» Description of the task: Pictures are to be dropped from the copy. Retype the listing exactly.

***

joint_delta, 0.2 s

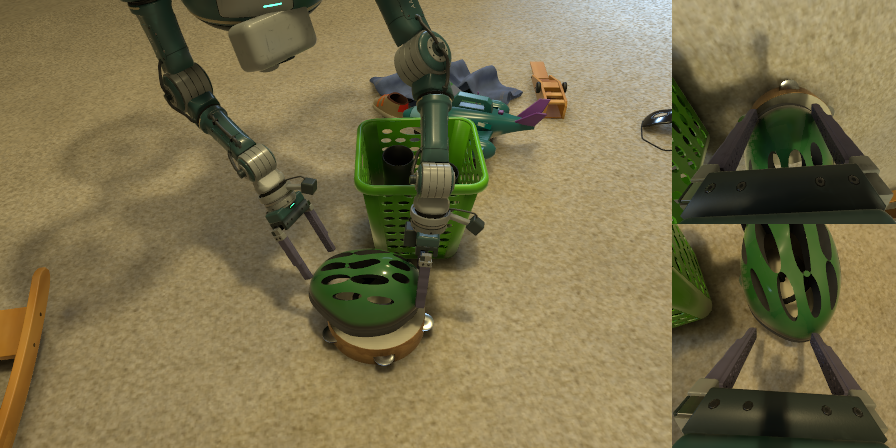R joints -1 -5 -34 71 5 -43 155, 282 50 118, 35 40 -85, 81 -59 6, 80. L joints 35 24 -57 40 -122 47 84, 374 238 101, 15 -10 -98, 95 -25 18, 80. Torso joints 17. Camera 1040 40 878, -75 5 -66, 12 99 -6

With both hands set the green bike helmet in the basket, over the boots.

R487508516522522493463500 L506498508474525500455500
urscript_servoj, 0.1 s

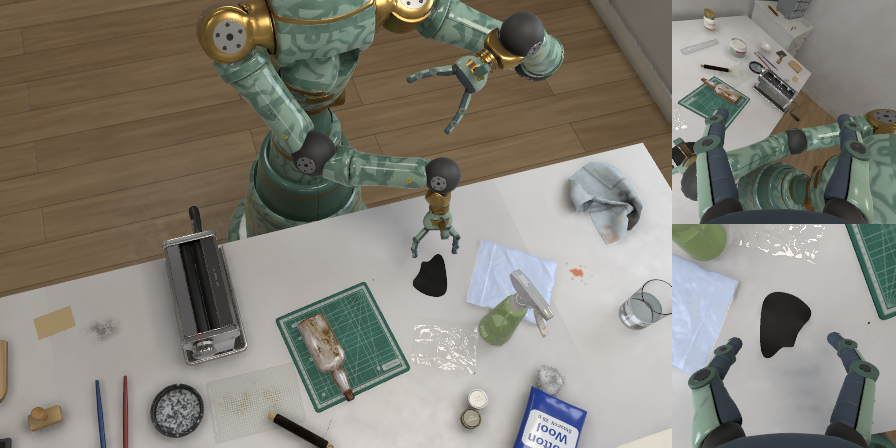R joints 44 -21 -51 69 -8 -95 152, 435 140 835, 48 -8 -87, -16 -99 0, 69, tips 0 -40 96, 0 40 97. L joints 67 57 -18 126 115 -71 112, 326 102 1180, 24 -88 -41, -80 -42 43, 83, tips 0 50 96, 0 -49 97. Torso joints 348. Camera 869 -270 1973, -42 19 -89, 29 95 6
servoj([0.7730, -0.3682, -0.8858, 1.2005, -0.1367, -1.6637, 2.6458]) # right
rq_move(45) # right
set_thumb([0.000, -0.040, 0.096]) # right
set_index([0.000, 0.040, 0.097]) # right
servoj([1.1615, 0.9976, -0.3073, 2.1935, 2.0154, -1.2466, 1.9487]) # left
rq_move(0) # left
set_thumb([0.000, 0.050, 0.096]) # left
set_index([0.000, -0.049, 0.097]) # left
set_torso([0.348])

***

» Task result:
joint_delta, 0.2 s

R joints -1 -5 -34 71 5 -43 155, 282 50 118, 35 40 -85, 81 -59 6, 80. L joints 35 24 -57 40 -122 47 84, 374 238 101, 15 -10 -98, 95 -25 18, 80. Torso joints 17. Camera 1040 40 878, -75 5 -66, 12 99 -6

With both hands set the green bike helmet in the basket, over the boots.

R487508516522522493463500 L506498508474525500455500
urscript_servoj, 0.1 s

R joints 44 -21 -51 69 -8 -95 152, 435 140 835, 48 -8 -87, -16 -99 0, 69, tips 0 -40 96, 0 40 97. L joints 67 57 -18 126 115 -71 112, 326 102 1180, 24 -88 -41, -80 -42 43, 83, tips 0 50 96, 0 -49 97. Torso joints 348. Camera 869 -270 1973, -42 19 -89, 29 95 6
servoj([0.7730, -0.3682, -0.8858, 1.2005, -0.1367, -1.6637, 2.6458]) # right
rq_move(45) # right
set_thumb([0.000, -0.040, 0.096]) # right
set_index([0.000, 0.040, 0.097]) # right
servoj([1.1615, 0.9976, -0.3073, 2.1935, 2.0154, -1.2466, 1.9487]) # left
rq_move(0) # left
set_thumb([0.000, 0.050, 0.096]) # left
set_index([0.000, -0.049, 0.097]) # left
set_torso([0.348])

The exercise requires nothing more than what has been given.